The pelvic floor refers to a dome-shaped layer of muscles which separate the pelvic cavity from the perineal area below. The pelvic cavity contains the bladder, rectum, and uterus. The pelvic floor muscles perform several important functions:

  • Supporting the abdominal and pelvic organs and regulating intra-abdominal pressure.
  • Controlling urination and defecation.
  • Aiding in the birthing process.

For people who menstruate specifically, one in three have weak pelvic floor muscles. Of these people, 47% are of working age.

Dysfunction of the pelvic floor muscles can lead to serious complications. These include:

  Uncontrollable leakage of urine during exercise, laughter, coughing, or sneezing (this is commonly known as stress incontinence).

  • The frequent or urgent need to urinate (commonly known as urge incontinence).
  • Involuntary bowel leakage or gassiness.
  • Difficulty emptying the bowels or bladder.
  • Internal organ prolapse.
  • Pain in the bladder, bowels, or back (near the pelvic area).

Weak pelvic floor muscles can make it difficult to insert or remove a menstrual cup, and may result in leakage. It is therefore important to select menstrual care products which are designed to work with pelvic floor weakness, such as the Leia Menstrual Cup. Along with regular pelvic floor muscle exercises and behavioral adjustments which can strengthen the muscles, use of the Leia Menstrual Cup can help aid in the mitigation of complications stemming from pelvic floor muscle weakness.

To assess your own condition and determine if you may have pelvic floor muscle dysfunction, please complete the following questionnaire.

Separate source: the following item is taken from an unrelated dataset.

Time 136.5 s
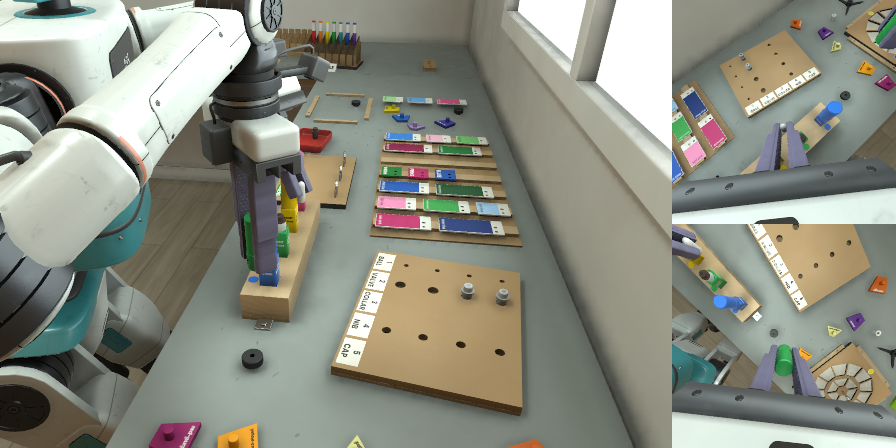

  1. When lying on your back with your legs bent and spread, does the entrance to the vagina open (gape) when straining? (yes / no)
  2. Do you experience pain, discomfort, pressure, or sense a foreign body within the vagina? (yes / no)
  3. Do you experience a sensation of something falling out of the vagina (such as the sensation of a tampon coming out)? (yes / no)
  4. Do you have frequent unpleasant sensations, pain, or atypical sounds (such as air entering the vagina, commonly known as queefing) during sexual intercourse? (yes / no)
  5. Do you experience urinary incontinence while running, coughing, or sneezing? (yes / no)
  6. While urinating, do you have an intermittent stream, changes in stream direction, or have a weak urinary flow regardless of use of the pelvic muscles? (yes / no) 
  7. Following urination, do you feel as though your bladder has not fully emptied, and do you have difficulty emptying your bladder? (yes / no) 
  8. Do you have difficulties with bowel movements, such as incomplete evacuation of the rectum during defecation? (yes / no)
  9. Do you have frequent flatulence or liquid stool, and do you have difficulty controlling their release? (yes / no)
  10. Do you experience aching pain in the lower back which is not related to spinal disease or muscle fatigue? (yes / no)

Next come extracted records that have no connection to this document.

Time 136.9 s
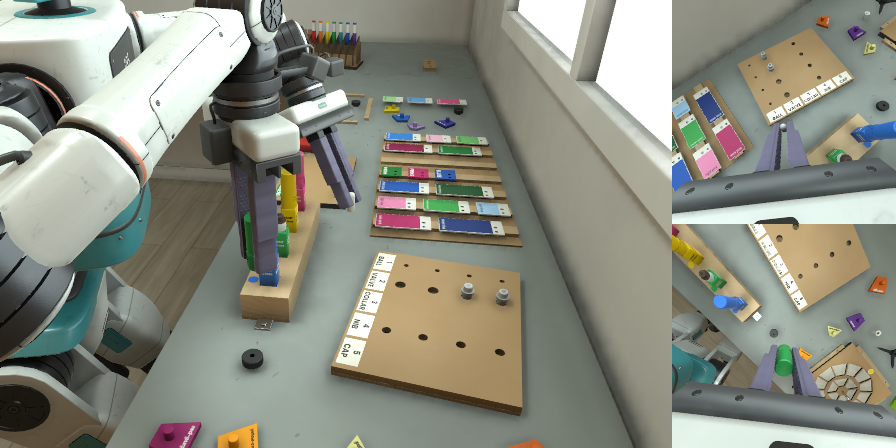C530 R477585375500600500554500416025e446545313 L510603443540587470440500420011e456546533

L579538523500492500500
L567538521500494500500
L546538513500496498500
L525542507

For each ‘yes’ answer to one of the above questions, add a point to your tally. If you have 5 or more points, there is a high probability that you may be experiencing prolapse (the descent of pelvic organs).


The above questionnaire is informational only, and is not intended as medical advice. Before taking mitigation steps or beginning treatment, please consult a qualified healthcare professional and discuss your symptoms.